The Epistle reading from the Letter to the Ephesians also exhorts them no longer to live lives of “illusion and desire, and acquire a fresh, spiritual way of thinking.”  This Gentile community that has now been incorporated into the cosmic body of Christ with Jews has to set aside its empty pagan way of life and “put on that new man created in God’s image, whose justice and holiness are born of truth.”
The Gospel is the beginning of the Bread of Life dialogue between Jesus and the crowd that follows his multiplication of the loaves and fishes and the miraculous crossing of the sea by walking on water (John 6:1-21).  As always in John, the dialogues are filled with irony and misunderstanding and challenge Jesus’ hearers to understand those signs as calling for a new spiritual insight into his identity as the One sent from God.

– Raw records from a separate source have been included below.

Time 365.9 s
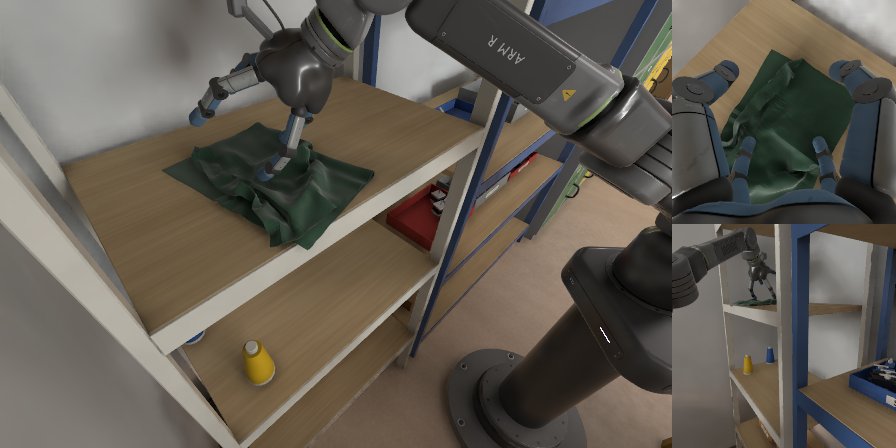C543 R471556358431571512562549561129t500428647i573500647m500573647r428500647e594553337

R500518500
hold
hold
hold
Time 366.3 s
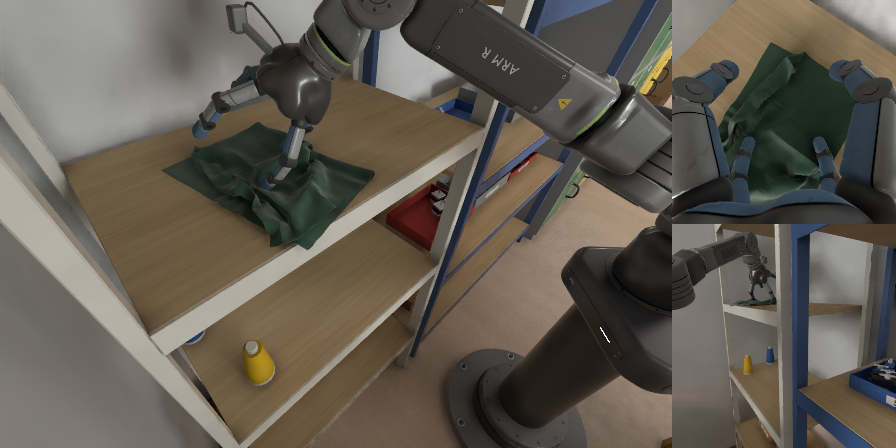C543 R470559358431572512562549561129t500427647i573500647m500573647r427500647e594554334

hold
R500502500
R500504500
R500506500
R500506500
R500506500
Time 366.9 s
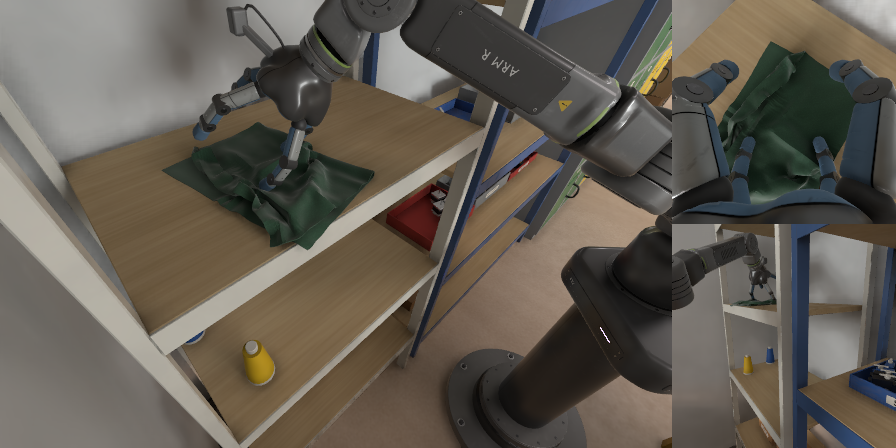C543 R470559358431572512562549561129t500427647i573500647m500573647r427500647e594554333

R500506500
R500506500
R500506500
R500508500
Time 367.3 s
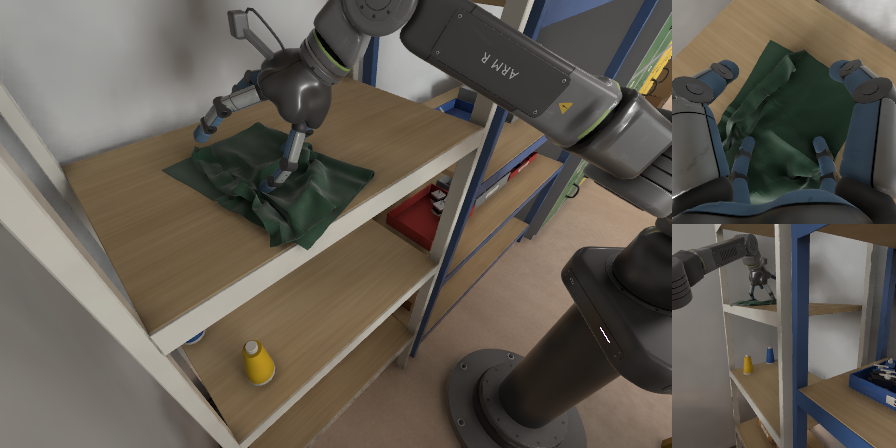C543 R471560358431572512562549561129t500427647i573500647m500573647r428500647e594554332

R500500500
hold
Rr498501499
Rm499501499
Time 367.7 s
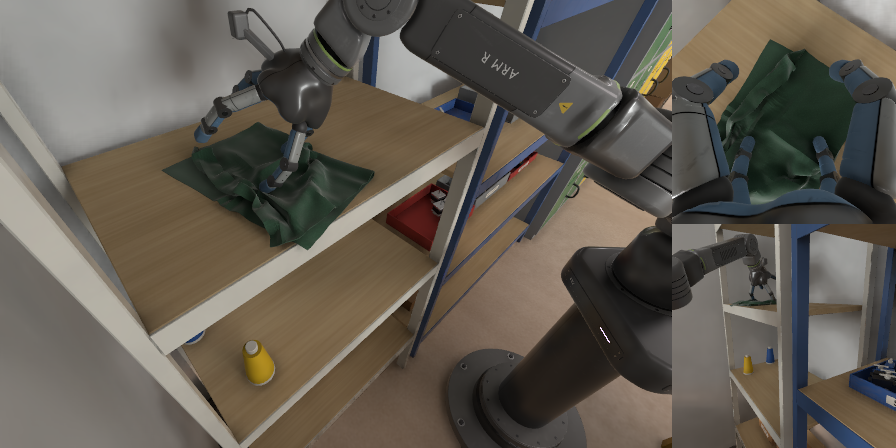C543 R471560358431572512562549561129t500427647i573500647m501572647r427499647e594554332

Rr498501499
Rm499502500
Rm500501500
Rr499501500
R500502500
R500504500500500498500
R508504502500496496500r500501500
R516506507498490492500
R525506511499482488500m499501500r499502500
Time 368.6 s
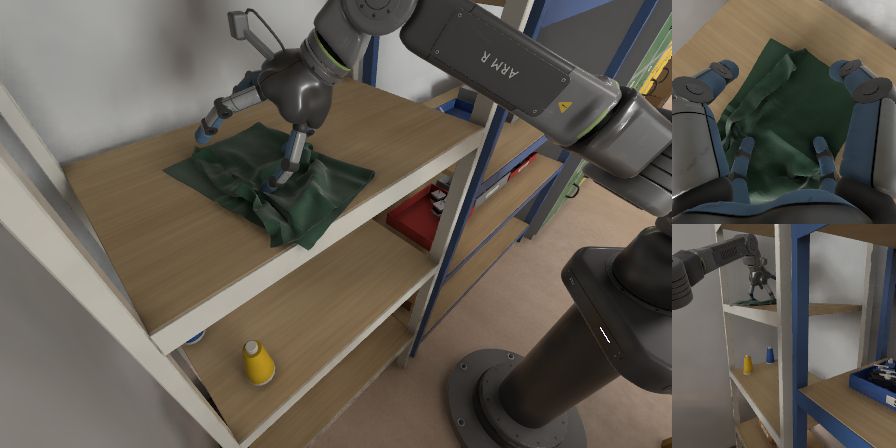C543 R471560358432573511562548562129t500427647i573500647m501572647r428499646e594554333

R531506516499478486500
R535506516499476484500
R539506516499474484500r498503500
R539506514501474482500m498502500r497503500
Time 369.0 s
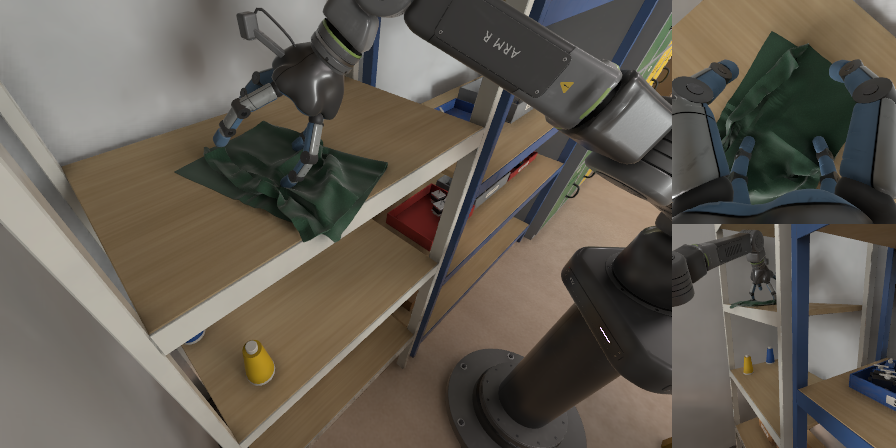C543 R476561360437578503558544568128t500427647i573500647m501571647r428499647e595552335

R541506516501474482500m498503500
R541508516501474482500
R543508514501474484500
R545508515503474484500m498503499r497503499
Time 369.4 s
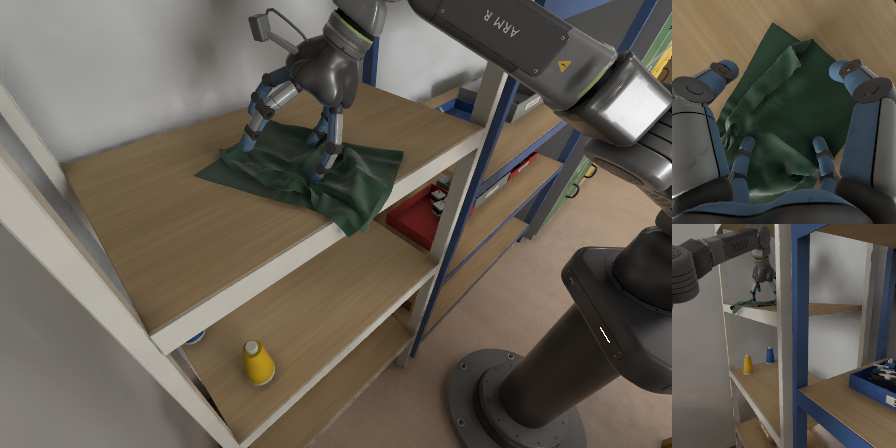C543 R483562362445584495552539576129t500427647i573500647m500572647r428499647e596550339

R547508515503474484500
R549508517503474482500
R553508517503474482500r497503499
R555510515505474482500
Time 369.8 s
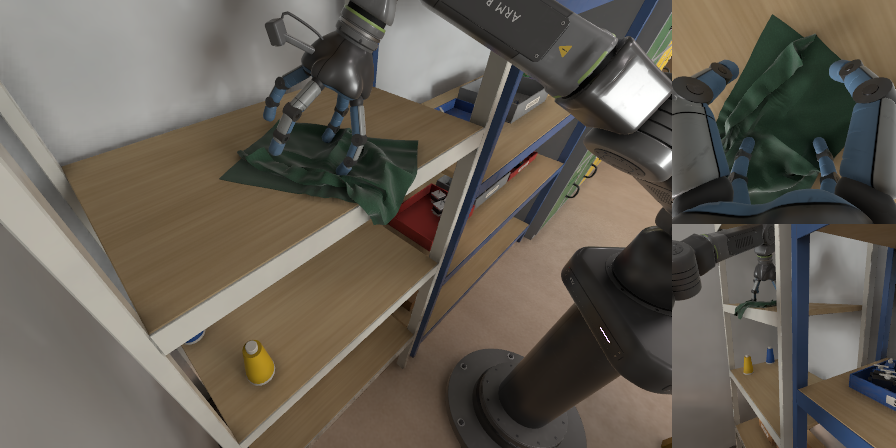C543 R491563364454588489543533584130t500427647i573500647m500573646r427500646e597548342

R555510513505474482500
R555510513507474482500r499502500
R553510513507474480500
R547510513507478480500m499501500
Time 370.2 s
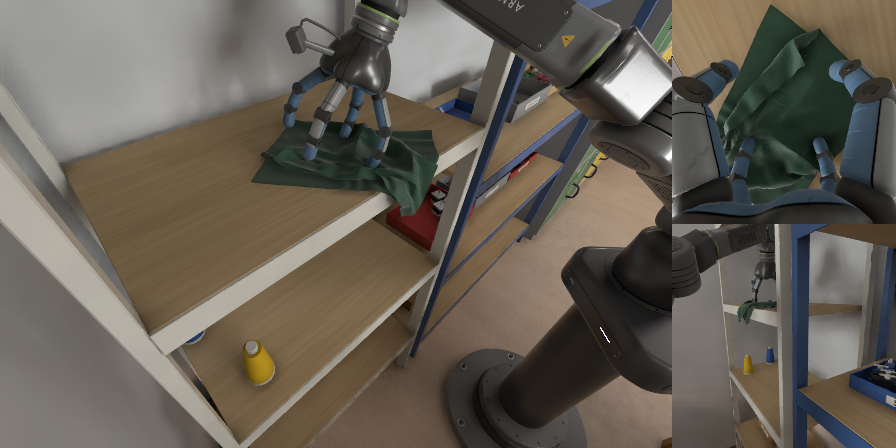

The crowd’s initial question, “Rabbi, when did you come here?” is simply an attempt to find out how Jesus arrived in Capernaum without coming in the boat with his disciples.  But Jesus immediately chides them for looking for him simply because he has physically fed them with loaves and not because they have seen those actions as signs pointing to his relationship with the Father.  He challenges them with wisdom sayings, like Lady Wisdom in Proverbs: “You should not be working for perishable food but for food that remains unto life eternal, food which the Son of Man will give you; it is on him that the has set his seal.”  When they in turn ask what they must do “to perform the works of God,” Jesus replies: “this is the work of God: have faith in the One he sent.”
The dialogue continues to build on the twin themes of “food” and “work.”  When the crowd asks Jesus to perform/work a sign as a basis for their putting faith in him and mentions the sign of manna given to the ancestors to eat in the desert, Jesus’ response is twofold.  First of all, he clarifies that “it was not Moses who gave you bread from the heavens; it is my Father who gives you the real heavenly bread.”  Then Jesus adds that “God’s bread comes down from heaven and gives life to the world,” but the crowd seems to understand him literally.  They want perpetual physical nourishment.  “Sir, give us this bread always.”  With this request, Jesus climactically announces: “I myself am the bread of life. No one who comes to me shall be hungry, no one who believes in me shall thirst again.”  Jesus is proclaiming that belief in him as the revelation of the Father’s love is the way to union with the Father in an eternal life.  “For this is the will of my Father, that everyone who sees the Son and believes in him may have eternal life, and I shall raise him on the last day” (6:40).  Ultimately, this life-giving union with the Father through Jesus is the community’s sustenance as it awaits “the last day.”